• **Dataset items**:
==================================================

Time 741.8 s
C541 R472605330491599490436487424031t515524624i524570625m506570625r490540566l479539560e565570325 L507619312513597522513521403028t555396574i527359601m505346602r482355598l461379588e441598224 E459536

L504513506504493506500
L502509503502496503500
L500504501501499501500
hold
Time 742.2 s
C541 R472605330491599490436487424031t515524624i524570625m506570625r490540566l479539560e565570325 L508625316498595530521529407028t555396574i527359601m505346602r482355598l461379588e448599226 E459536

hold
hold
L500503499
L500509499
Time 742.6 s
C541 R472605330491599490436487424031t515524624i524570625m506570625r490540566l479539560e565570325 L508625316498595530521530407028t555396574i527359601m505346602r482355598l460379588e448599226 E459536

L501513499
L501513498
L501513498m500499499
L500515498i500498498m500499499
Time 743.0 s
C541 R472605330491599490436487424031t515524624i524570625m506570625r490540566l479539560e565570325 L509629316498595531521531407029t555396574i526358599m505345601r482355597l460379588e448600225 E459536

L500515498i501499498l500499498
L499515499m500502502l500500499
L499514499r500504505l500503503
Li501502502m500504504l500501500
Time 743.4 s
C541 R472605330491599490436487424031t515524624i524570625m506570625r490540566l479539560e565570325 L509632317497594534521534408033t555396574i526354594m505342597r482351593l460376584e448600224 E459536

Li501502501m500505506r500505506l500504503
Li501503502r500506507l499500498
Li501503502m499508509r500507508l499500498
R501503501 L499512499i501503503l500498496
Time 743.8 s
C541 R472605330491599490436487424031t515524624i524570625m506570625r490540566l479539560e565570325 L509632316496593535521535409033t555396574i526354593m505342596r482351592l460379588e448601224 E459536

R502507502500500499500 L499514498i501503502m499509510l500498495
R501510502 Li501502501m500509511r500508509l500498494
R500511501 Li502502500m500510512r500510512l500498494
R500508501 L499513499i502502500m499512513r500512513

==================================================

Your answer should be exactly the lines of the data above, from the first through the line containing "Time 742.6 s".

Time 741.8 s
C541 R472605330491599490436487424031t515524624i524570625m506570625r490540566l479539560e565570325 L507619312513597522513521403028t555396574i527359601m505346602r482355598l461379588e441598224 E459536

L504513506504493506500
L502509503502496503500
L500504501501499501500
hold
Time 742.2 s
C541 R472605330491599490436487424031t515524624i524570625m506570625r490540566l479539560e565570325 L508625316498595530521529407028t555396574i527359601m505346602r482355598l461379588e448599226 E459536

hold
hold
L500503499
L500509499
Time 742.6 s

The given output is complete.